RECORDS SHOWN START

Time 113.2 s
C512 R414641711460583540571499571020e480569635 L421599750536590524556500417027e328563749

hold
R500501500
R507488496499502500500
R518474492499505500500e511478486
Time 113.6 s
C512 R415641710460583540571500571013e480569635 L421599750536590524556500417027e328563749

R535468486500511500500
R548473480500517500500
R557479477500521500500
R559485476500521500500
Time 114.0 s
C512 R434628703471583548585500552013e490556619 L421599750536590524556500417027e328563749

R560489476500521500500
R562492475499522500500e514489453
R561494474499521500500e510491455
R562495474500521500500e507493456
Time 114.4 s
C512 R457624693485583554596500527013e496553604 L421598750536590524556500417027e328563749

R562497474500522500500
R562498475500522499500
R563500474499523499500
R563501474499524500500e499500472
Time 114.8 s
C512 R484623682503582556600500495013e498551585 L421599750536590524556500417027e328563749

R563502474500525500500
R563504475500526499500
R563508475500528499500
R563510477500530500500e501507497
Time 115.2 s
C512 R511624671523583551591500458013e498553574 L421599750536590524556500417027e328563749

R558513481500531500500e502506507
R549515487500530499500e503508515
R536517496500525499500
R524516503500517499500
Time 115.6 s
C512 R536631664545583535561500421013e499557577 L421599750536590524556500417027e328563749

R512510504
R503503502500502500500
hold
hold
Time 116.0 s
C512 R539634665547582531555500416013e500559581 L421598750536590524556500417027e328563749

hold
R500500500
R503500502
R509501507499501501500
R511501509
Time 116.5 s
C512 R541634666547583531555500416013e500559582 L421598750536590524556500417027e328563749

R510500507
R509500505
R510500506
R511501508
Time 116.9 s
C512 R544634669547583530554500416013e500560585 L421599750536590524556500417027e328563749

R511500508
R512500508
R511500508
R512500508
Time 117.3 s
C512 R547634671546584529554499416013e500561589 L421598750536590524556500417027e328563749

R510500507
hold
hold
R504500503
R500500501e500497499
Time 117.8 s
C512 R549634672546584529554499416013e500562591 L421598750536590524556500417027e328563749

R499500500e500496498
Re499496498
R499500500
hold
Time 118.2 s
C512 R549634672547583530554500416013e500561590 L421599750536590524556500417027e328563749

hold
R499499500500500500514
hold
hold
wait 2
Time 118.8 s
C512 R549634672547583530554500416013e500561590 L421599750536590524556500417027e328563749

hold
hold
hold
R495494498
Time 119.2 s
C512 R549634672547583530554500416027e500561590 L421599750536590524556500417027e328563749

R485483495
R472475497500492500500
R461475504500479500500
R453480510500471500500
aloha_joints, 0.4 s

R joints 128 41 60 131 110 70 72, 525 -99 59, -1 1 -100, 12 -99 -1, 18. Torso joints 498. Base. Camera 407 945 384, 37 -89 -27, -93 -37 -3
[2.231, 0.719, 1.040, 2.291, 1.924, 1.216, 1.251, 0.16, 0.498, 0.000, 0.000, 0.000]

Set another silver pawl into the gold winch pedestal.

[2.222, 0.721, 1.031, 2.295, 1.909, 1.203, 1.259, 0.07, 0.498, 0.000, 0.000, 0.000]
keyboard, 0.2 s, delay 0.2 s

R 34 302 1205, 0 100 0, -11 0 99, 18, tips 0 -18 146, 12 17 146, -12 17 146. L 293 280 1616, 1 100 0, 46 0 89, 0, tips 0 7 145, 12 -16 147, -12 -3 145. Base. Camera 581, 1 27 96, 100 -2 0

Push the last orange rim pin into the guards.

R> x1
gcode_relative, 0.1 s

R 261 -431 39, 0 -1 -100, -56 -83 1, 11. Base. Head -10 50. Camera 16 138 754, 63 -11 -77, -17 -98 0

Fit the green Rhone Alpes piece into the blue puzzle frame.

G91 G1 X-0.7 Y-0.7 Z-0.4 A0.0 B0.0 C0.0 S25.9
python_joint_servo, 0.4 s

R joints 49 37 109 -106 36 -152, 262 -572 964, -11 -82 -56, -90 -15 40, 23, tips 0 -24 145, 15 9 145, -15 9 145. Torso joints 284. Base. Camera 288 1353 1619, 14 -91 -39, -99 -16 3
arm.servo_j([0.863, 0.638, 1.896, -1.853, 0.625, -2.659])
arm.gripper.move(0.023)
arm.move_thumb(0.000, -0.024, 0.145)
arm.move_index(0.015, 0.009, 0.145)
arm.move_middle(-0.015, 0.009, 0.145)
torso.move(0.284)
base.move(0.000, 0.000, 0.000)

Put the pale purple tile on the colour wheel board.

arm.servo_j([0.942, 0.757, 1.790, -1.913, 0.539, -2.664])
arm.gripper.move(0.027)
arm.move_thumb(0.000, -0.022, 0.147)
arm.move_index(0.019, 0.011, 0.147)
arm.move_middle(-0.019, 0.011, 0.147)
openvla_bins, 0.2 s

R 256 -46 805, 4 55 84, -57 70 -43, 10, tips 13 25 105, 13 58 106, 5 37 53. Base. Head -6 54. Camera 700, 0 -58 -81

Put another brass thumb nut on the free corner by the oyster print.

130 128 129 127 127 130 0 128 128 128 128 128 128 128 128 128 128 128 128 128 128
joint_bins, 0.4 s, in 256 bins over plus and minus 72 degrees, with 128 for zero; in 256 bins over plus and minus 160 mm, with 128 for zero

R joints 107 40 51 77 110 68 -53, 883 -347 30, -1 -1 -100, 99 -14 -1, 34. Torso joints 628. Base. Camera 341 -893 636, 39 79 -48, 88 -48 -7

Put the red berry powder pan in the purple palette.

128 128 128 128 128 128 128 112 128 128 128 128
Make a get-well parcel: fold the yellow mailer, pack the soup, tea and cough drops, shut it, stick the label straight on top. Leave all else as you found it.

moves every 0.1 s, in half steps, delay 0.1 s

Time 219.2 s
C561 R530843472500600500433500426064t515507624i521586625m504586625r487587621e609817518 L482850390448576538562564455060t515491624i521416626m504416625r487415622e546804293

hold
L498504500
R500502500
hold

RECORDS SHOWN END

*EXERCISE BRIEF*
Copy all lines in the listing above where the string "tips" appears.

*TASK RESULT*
R 34 302 1205, 0 100 0, -11 0 99, 18, tips 0 -18 146, 12 17 146, -12 17 146. L 293 280 1616, 1 100 0, 46 0 89, 0, tips 0 7 145, 12 -16 147, -12 -3 145. Base. Camera 581, 1 27 96, 100 -2 0
R joints 49 37 109 -106 36 -152, 262 -572 964, -11 -82 -56, -90 -15 40, 23, tips 0 -24 145, 15 9 145, -15 9 145. Torso joints 284. Base. Camera 288 1353 1619, 14 -91 -39, -99 -16 3
R 256 -46 805, 4 55 84, -57 70 -43, 10, tips 13 25 105, 13 58 106, 5 37 53. Base. Head -6 54. Camera 700, 0 -58 -81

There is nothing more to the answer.